New leases and lease renewals
Despite continuous market pressure on rental rates, GTC benefits from outstanding reputation among renowned tenants, who value company’s experience and quality. Year 2014 was marked by numerous significant new leases and renewals, as well as pre-lease agreements for GTC’s new projects, totalling 147,500 sq m in Central and Eastern as well as South East Europe.
Significant renewals and extensions:
- Hungarian Gov., Budapest, Hungary – 28,787 sq m
- ExxonMobil in Center Point, Budapest, Hungary – 19,000 sq m
- IBM in Korona Office Complex, Kraków, Poland – 7,154 sq m
- Microsoft in City Gate complex, Bucharest, Romania – 6,845 sq m
- Roche in City Gate complex, Bucharest, Romania – 2,881 sq m
Significant pre-lease agreements:
- Carrefour in Galeria Północna and Galeria Wilanów, Warsaw, Poland – 16,100 sq m (combined)
- LPP Group in Galeria Północna and Galeria Wilanów, Warsaw, Poland – 9,350 sq m (combined)
- Cinema City in Galeria Północna and Galeria Wilanów, Warsaw, Poland – 7,300 sq m (combined)

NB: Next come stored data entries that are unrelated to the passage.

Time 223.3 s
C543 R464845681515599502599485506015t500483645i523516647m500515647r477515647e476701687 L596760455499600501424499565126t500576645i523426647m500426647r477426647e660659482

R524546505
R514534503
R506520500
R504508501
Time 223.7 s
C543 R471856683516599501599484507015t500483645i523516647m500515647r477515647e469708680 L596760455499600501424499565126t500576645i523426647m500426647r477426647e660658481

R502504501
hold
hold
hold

- H&M in Galeria Północna, Warsaw, Poland – 2,100 sq m
1 Profit before taxes, movement in valuation of investment assets, depreciation and change in fair value of hedges
2 Profit before taxes, movement in valuation of investment assets, depreciation and change in fair value of hedges
GTC Group is at the forefront of the commercial real estate sector in Central, Eastern and Southern Europe. Its shares are listed on the Warsaw Stock Exchange and featured in the WIG30 index as well as many other international indices.

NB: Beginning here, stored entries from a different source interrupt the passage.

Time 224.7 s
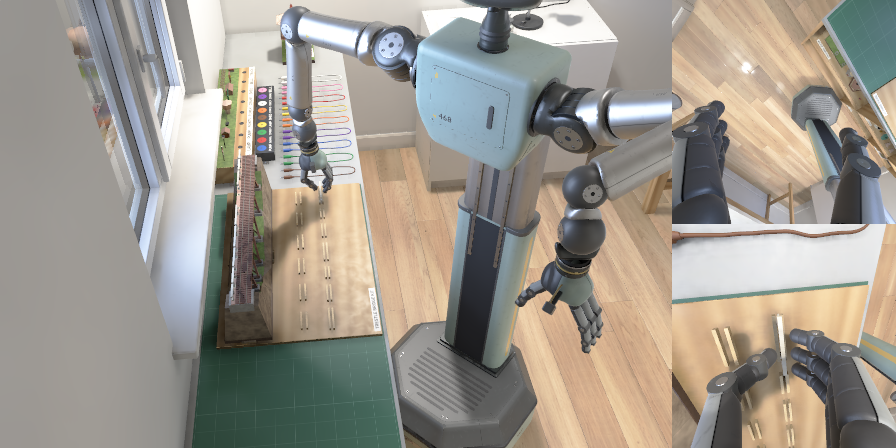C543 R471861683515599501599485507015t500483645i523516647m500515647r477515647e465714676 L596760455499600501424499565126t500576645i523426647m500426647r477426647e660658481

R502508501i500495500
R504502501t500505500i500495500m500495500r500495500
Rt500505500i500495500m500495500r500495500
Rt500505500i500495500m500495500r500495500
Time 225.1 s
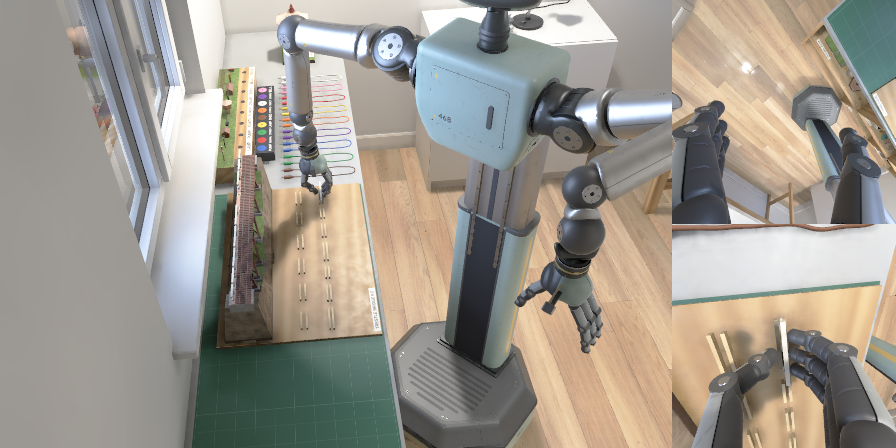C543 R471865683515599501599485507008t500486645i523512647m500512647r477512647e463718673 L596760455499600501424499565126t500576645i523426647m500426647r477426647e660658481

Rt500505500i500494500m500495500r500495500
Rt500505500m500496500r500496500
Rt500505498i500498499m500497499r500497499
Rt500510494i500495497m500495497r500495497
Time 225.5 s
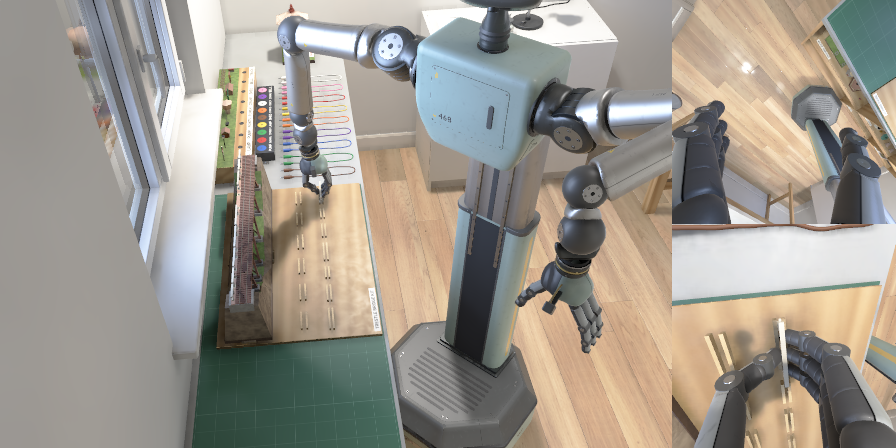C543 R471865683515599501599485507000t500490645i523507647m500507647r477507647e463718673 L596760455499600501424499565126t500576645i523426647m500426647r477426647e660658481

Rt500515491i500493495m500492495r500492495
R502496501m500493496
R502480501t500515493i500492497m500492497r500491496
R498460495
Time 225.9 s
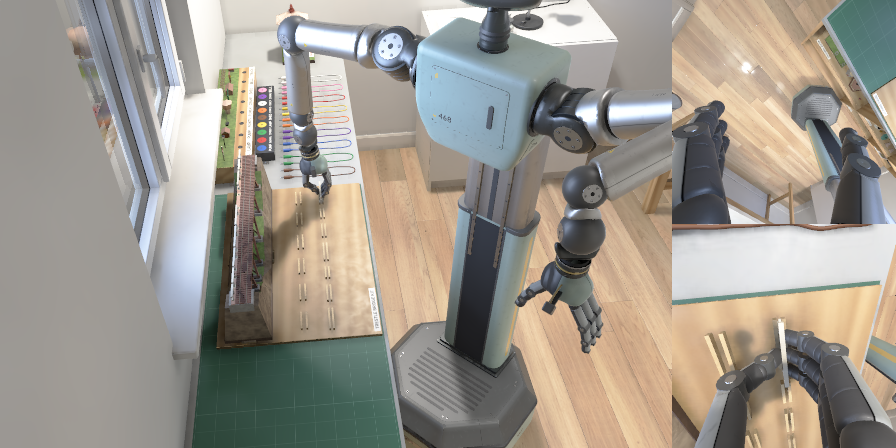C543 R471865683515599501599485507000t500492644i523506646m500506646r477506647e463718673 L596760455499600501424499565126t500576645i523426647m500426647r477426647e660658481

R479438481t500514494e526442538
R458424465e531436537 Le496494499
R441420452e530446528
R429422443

The Group was founded in 1994. Ever since we have been active on the real estate markets in Poland, Romania, Serbia, Croatia, Bulgaria, Hungary and Slovakia and we have developed 60 commercial buildings, offering over 1,000,000 sq m of lease area and nine residential projects offering over 400,000 sq m of floor space. Today GTC owns and manage 35 commercial buildings, office buildings and shopping centers, which combined space accounts for 665,000 sq m.